Join the Community Java Q&A

Hadoop – Big Data overview

What is Big Data?

Big Data is a term used to describe large collections of data or data sets that may be structured, unstructured or semi-structured and grow so large and quickly that it is difficult to manage with regular database or analytic tools such as Cognos, Hyperion, SAP business objects and Informatica.

Driving growth of Big Data

Today, we have more generators of data than ever before. The data creators include mobile phones, laptops, tablets, desktop computers and sensors and so on.

Interesting statistics providing examples of this data explosion are:

  • There are more than 2 billion internet users in the world today.
  • 4.6 billion Mobile phones in 2011.
  • 7 TB of data are processed by Twitter every day.
  • 10 TB of data are processed by Facebook every day.
  • Interestingly, approximately 80% of these data are unstructured.
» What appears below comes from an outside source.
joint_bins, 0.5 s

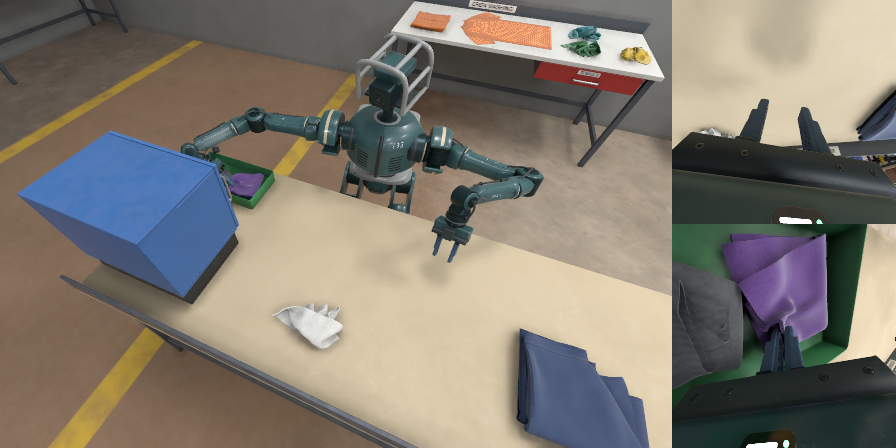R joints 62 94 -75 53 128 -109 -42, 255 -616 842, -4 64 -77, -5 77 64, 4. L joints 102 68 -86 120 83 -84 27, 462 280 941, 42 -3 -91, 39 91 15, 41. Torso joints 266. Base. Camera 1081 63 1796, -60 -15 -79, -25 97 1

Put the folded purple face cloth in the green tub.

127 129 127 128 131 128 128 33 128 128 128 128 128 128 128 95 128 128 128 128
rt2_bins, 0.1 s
With this massive quantity of data, businesses need fast, reliable, deeper data insight.

Hadoop-Big-Data

Challenges of Big Data

  • Capturing and managing lots of information from various sources.
  • Working with different types of data.
  • Extracting value from the colossal amount of information.
  • Data explosion over years.

Over a history that spans more than 25 years SQL database servers have traditionally held several Gigabytes of information—and reaching that milestone took a long time. In the past 10 – 15 years with the help of warehousing analytic tools (Cognos, Hyperion, Teradata) we were able to store up to terabytes. And in the last 5 years with distributed and parallel computing we are storing several petabytes of information. This entire new data explosion with variety of structured, unstructured and semi structured data has placed IT organizations under great stress to extract value from the information.

New Data Categories

Data in the relational databases is structured information with transactional data– the kind that fits in rows and columns. While in the world of Big Data, sub-transactional data plays a big part. 80% of the Big Data is semi-structured and unstructured. Here are a few examples.

  • Twitter tweets
  • Facebook messages
  • Photos / images
  • Video
  • Audio
  • Text messages
  • Shopping cart information
  • XML documents

Why we need to extract value from the Big Data

Big Data can provide new insights into everything about your enterprise. Results / reports generated from Big Data would help your enterprise to increase the business. Here are a few of them.

  • Knowing about position of organization vs your competitors.
  • Strategies you can implement to increase profitability.
  • Comparing prices of similar products for two e-Commerce organizations, there by implementing respective business strategies.
  • The way you deliver products and services to the market place.
  • To know trends of the users Ex: Extracting user interests from Facebook users.
  • The way customers locate and interact with you.